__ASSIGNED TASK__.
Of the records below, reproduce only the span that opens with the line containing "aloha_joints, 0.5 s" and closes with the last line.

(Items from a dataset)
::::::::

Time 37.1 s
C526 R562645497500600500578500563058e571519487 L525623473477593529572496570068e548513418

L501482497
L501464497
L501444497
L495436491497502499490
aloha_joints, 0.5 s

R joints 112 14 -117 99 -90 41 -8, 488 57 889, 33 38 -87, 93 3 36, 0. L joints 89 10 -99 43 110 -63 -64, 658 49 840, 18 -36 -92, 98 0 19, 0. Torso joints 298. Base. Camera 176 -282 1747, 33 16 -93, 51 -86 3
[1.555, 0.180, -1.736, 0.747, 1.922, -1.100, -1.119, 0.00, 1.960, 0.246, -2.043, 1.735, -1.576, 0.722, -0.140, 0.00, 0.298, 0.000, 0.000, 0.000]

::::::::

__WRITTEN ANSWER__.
aloha_joints, 0.5 s

R joints 112 14 -117 99 -90 41 -8, 488 57 889, 33 38 -87, 93 3 36, 0. L joints 89 10 -99 43 110 -63 -64, 658 49 840, 18 -36 -92, 98 0 19, 0. Torso joints 298. Base. Camera 176 -282 1747, 33 16 -93, 51 -86 3
[1.555, 0.180, -1.736, 0.747, 1.922, -1.100, -1.119, 0.00, 1.960, 0.246, -2.043, 1.735, -1.576, 0.722, -0.140, 0.00, 0.298, 0.000, 0.000, 0.000]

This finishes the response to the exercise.